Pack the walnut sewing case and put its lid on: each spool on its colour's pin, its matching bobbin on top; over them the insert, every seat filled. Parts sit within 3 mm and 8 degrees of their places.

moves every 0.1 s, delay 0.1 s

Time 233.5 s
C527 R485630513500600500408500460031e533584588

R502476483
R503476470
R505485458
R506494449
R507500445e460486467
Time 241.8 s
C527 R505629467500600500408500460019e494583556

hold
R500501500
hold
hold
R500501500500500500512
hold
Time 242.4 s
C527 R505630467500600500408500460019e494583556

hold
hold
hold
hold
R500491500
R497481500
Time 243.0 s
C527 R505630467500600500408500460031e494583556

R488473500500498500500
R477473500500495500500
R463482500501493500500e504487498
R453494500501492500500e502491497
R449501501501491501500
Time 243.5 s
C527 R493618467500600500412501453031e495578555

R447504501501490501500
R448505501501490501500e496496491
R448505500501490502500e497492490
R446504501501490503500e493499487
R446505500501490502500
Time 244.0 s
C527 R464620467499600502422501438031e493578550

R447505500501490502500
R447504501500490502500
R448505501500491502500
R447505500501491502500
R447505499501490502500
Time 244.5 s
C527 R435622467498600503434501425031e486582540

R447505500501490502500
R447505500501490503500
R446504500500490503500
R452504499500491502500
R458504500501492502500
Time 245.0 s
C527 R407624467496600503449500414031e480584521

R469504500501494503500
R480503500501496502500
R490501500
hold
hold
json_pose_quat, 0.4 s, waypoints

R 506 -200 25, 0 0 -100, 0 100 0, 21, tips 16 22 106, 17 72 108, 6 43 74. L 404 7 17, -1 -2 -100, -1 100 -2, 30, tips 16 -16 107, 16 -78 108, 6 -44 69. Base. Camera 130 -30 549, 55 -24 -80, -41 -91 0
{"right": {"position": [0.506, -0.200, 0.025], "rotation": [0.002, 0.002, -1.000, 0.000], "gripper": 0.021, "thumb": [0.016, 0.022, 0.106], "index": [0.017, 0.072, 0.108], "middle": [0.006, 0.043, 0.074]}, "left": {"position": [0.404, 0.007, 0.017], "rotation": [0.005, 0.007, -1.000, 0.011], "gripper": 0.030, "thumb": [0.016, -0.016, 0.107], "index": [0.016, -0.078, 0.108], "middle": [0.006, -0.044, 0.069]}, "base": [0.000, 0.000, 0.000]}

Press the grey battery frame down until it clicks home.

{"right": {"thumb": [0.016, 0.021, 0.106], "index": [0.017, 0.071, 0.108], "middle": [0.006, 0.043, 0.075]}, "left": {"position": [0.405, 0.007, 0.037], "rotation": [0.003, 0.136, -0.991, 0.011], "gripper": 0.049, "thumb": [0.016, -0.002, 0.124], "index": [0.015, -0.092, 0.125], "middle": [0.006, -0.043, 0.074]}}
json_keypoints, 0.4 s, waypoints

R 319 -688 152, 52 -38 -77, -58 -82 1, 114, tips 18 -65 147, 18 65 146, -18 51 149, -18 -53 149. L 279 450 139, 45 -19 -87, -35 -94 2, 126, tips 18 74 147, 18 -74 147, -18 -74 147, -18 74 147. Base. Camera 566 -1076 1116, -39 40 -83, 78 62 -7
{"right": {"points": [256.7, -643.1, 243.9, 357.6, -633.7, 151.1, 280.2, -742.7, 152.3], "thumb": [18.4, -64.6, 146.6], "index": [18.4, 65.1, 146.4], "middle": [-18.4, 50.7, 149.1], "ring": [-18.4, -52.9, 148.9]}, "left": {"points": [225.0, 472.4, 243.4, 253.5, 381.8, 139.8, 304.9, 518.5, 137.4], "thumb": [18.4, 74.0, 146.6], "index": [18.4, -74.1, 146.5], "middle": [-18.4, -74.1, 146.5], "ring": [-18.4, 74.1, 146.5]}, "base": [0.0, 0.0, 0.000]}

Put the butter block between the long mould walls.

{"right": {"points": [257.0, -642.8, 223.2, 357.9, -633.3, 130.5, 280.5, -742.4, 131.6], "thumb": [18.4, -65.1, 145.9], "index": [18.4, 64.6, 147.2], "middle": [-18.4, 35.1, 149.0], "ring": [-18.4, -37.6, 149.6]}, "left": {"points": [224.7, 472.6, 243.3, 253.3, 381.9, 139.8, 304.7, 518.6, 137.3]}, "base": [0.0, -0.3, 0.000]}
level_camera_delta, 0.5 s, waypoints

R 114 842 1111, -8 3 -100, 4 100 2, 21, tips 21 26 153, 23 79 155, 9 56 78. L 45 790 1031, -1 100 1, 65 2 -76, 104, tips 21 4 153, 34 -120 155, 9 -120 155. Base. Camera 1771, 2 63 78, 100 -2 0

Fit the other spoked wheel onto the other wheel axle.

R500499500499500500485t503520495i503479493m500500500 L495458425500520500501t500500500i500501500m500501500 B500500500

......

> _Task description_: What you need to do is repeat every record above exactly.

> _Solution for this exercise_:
Pack the walnut sewing case and put its lid on: each spool on its colour's pin, its matching bobbin on top; over them the insert, every seat filled. Parts sit within 3 mm and 8 degrees of their places.

moves every 0.1 s, delay 0.1 s

Time 233.5 s
C527 R485630513500600500408500460031e533584588

R502476483
R503476470
R505485458
R506494449
R507500445e460486467
Time 241.8 s
C527 R505629467500600500408500460019e494583556

hold
R500501500
hold
hold
R500501500500500500512
hold
Time 242.4 s
C527 R505630467500600500408500460019e494583556

hold
hold
hold
hold
R500491500
R497481500
Time 243.0 s
C527 R505630467500600500408500460031e494583556

R488473500500498500500
R477473500500495500500
R463482500501493500500e504487498
R453494500501492500500e502491497
R449501501501491501500
Time 243.5 s
C527 R493618467500600500412501453031e495578555

R447504501501490501500
R448505501501490501500e496496491
R448505500501490502500e497492490
R446504501501490503500e493499487
R446505500501490502500
Time 244.0 s
C527 R464620467499600502422501438031e493578550

R447505500501490502500
R447504501500490502500
R448505501500491502500
R447505500501491502500
R447505499501490502500
Time 244.5 s
C527 R435622467498600503434501425031e486582540

R447505500501490502500
R447505500501490503500
R446504500500490503500
R452504499500491502500
R458504500501492502500
Time 245.0 s
C527 R407624467496600503449500414031e480584521

R469504500501494503500
R480503500501496502500
R490501500
hold
hold
json_pose_quat, 0.4 s, waypoints

R 506 -200 25, 0 0 -100, 0 100 0, 21, tips 16 22 106, 17 72 108, 6 43 74. L 404 7 17, -1 -2 -100, -1 100 -2, 30, tips 16 -16 107, 16 -78 108, 6 -44 69. Base. Camera 130 -30 549, 55 -24 -80, -41 -91 0
{"right": {"position": [0.506, -0.200, 0.025], "rotation": [0.002, 0.002, -1.000, 0.000], "gripper": 0.021, "thumb": [0.016, 0.022, 0.106], "index": [0.017, 0.072, 0.108], "middle": [0.006, 0.043, 0.074]}, "left": {"position": [0.404, 0.007, 0.017], "rotation": [0.005, 0.007, -1.000, 0.011], "gripper": 0.030, "thumb": [0.016, -0.016, 0.107], "index": [0.016, -0.078, 0.108], "middle": [0.006, -0.044, 0.069]}, "base": [0.000, 0.000, 0.000]}

Press the grey battery frame down until it clicks home.

{"right": {"thumb": [0.016, 0.021, 0.106], "index": [0.017, 0.071, 0.108], "middle": [0.006, 0.043, 0.075]}, "left": {"position": [0.405, 0.007, 0.037], "rotation": [0.003, 0.136, -0.991, 0.011], "gripper": 0.049, "thumb": [0.016, -0.002, 0.124], "index": [0.015, -0.092, 0.125], "middle": [0.006, -0.043, 0.074]}}
json_keypoints, 0.4 s, waypoints

R 319 -688 152, 52 -38 -77, -58 -82 1, 114, tips 18 -65 147, 18 65 146, -18 51 149, -18 -53 149. L 279 450 139, 45 -19 -87, -35 -94 2, 126, tips 18 74 147, 18 -74 147, -18 -74 147, -18 74 147. Base. Camera 566 -1076 1116, -39 40 -83, 78 62 -7
{"right": {"points": [256.7, -643.1, 243.9, 357.6, -633.7, 151.1, 280.2, -742.7, 152.3], "thumb": [18.4, -64.6, 146.6], "index": [18.4, 65.1, 146.4], "middle": [-18.4, 50.7, 149.1], "ring": [-18.4, -52.9, 148.9]}, "left": {"points": [225.0, 472.4, 243.4, 253.5, 381.8, 139.8, 304.9, 518.5, 137.4], "thumb": [18.4, 74.0, 146.6], "index": [18.4, -74.1, 146.5], "middle": [-18.4, -74.1, 146.5], "ring": [-18.4, 74.1, 146.5]}, "base": [0.0, 0.0, 0.000]}

Put the butter block between the long mould walls.

{"right": {"points": [257.0, -642.8, 223.2, 357.9, -633.3, 130.5, 280.5, -742.4, 131.6], "thumb": [18.4, -65.1, 145.9], "index": [18.4, 64.6, 147.2], "middle": [-18.4, 35.1, 149.0], "ring": [-18.4, -37.6, 149.6]}, "left": {"points": [224.7, 472.6, 243.3, 253.3, 381.9, 139.8, 304.7, 518.6, 137.3]}, "base": [0.0, -0.3, 0.000]}
level_camera_delta, 0.5 s, waypoints

R 114 842 1111, -8 3 -100, 4 100 2, 21, tips 21 26 153, 23 79 155, 9 56 78. L 45 790 1031, -1 100 1, 65 2 -76, 104, tips 21 4 153, 34 -120 155, 9 -120 155. Base. Camera 1771, 2 63 78, 100 -2 0

Fit the other spoked wheel onto the other wheel axle.

R500499500499500500485t503520495i503479493m500500500 L495458425500520500501t500500500i500501500m500501500 B500500500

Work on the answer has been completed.